“Being listed on the National Register of Historic Places is an acknowledgement that this building is a vital piece of our cultural and educational heritage.”
EMILY PATTERSON, WSU executive director of facilities planning
Wichita State’s Corbin Education Center was dedicated on Sunday, June 28, 1964, in honor of Harry F. Corbin ’40 (1917-1990). A political science graduate of the University of Wichita, Corbin also held degrees from the University of Chicago and the University of Kansas. In 1946, he joined WU’s faculty as assistant professor of political science and philosophy. In 1949, at the age of 32, he became the first WU alumnus to be appointed president. Inaugurated in 1950, he served until 1963, stepping down just after the municipal university he led for 14 years was voted into the state system of higher education. After a year away from university life, he returned to campus in 1964 to teach religion and political science classes.
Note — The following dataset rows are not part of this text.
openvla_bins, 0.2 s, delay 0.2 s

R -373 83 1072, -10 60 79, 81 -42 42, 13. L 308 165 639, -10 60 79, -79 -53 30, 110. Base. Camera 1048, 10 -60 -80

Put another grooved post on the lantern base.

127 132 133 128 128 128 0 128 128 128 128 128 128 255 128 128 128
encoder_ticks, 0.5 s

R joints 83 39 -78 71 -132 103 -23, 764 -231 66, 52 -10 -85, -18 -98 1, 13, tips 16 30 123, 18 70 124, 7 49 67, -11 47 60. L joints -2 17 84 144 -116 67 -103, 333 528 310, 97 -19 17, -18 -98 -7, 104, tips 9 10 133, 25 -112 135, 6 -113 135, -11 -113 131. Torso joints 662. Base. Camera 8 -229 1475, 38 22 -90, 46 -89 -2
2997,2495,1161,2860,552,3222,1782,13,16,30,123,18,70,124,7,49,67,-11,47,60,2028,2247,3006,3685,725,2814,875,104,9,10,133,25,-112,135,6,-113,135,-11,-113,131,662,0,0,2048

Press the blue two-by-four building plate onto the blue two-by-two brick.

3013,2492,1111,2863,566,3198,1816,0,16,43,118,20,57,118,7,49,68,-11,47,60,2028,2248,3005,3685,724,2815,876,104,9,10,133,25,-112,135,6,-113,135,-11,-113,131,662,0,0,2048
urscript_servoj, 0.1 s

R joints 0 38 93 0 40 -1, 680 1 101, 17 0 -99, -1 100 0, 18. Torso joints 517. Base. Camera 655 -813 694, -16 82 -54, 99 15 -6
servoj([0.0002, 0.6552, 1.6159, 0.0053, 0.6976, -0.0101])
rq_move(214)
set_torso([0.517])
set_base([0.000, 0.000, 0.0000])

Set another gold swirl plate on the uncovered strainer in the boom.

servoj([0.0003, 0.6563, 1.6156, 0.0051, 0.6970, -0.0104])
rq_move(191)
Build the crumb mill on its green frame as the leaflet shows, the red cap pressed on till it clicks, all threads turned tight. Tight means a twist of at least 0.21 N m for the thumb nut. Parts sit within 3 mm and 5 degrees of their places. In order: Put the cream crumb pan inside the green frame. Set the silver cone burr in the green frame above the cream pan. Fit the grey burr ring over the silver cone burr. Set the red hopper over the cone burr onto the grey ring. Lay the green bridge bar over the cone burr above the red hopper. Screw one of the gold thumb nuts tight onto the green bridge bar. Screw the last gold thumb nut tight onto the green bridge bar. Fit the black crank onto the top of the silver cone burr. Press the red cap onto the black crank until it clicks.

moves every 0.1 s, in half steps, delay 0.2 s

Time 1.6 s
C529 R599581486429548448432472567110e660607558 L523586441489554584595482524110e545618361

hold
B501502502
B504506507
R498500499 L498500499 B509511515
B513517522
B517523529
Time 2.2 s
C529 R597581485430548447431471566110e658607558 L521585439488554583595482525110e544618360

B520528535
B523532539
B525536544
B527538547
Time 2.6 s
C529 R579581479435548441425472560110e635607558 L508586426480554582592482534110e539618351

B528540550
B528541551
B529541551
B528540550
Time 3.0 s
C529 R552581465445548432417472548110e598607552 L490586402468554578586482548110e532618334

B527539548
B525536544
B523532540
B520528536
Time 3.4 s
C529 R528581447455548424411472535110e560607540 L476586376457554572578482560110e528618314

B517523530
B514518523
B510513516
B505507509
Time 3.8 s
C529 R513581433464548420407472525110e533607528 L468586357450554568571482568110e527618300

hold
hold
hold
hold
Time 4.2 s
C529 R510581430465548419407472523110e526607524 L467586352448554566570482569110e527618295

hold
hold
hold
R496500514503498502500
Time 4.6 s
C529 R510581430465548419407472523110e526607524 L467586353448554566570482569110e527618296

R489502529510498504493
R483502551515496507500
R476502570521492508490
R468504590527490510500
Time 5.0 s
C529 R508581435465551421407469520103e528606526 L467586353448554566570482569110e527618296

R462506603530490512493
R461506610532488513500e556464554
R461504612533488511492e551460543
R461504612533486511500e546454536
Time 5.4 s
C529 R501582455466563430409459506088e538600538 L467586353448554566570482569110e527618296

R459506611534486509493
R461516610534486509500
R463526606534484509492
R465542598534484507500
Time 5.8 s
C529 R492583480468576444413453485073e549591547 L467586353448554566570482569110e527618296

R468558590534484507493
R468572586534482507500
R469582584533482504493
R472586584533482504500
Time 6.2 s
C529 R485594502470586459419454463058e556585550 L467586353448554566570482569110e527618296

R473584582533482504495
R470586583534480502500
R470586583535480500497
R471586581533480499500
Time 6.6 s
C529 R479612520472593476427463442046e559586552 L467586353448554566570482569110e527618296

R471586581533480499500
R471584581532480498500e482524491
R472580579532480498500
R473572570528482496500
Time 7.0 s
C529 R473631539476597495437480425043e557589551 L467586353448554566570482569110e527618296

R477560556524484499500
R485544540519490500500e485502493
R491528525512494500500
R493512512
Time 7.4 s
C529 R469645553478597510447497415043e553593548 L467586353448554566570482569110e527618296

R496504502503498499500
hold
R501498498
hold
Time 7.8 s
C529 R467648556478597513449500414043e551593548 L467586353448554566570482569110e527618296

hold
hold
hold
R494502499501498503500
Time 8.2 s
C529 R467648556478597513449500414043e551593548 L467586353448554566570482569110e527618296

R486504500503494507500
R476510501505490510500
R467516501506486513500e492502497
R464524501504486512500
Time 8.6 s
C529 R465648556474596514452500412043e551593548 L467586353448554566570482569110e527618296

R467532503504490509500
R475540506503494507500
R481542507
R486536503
As the university’s sixth president, Corbin oversaw a doubling of undergraduate enrollment, a tripling of graduate students, a quadrupling of the university budget — and a campus building boom that included the Frank Lloyd Wright-designed education center. After being approached by Corbin and Jackson O. Powell, dean of the College of Education from 1950-66, Wright was commissioned in 1957 to design classroom, office and laboratory space for the college. The renowned architect used his plan for a complex of cultural centers in Baghdad, Iraq, commissioned by King Faisal II but never built, as the foundation for his master blueprint for the education center, completing his plans in 1958, a year before his death. After funding delays, construction began in 1963 with Wright’s plans modified to include only one main structure instead of the two he had envisioned. His unbuilt concept was for a circular lab school for teacher training. Interestingly, one of Wright’s students, John Hickman, borrowed from that circular plan when he designed Century II Performing Arts & Convention Center in downtown Wichita. Years later, his plan also inspired the architecture of another education hub, the Phillips Fundamental Learning Center, which specializes in helping dyslexic students learn.
Opened for classes in 1964, the completed 27,000-square-foot, two-building education center showcases Wright’s world-renowned aesthetic sensibility, often described as an architectural “marriage of earth and sky,” and features many of his signature design elements, including bold geometry, long horizontal lines and a profusion of open courtyards, sheltered walkways and light-drenched interior spaces that organically marry inside with outside. When including the center’s outdoor esplanade, walkways and open, fountain-side patios, its footprint expands to more than 40,000 square feet.
The center’s two connected, L-shaped buildings feature fenestration (the arrangement of windows and doors) with large exposures of polished plate glass, later covered with bronze sunshades. Positioned 28 feet from the ground at the center of each of the buildings are belvedere roofs with fascia of exposed stone aggregate, colored to blend with the brick of the exterior walls. The concrete canopies of the belvederes are rimmed with turquoise fascia — the turquoise a prominent part of the terra-cotta, turquoise, orange and brown color palette chosen for the center by Wright’s third wife, Olgivanna. Perhaps most visually striking are the two slender light spires — reminescent of minarets and a nod to Wright’s Baghdad plan — that rise 60 feet into the sky through openings in the canopies.
The Corbin Education Center was added to the National Register of Historic Places in November 2025, after having been nominated in July 2022. Emily Patterson, Wichita State’s executive director of facilities planning, credits the efforts of Friends of Corbin, a local group organized to advocate for the preservation of the center, with the successful nomination. One of the group’s members is Craig Rhodes, design director at LK Architecture, who once took English classes in the south wing of Corbin. “Even as a student,” he says, “I was struck by how different the space felt — the natural light, the openness, the sense of creativity.”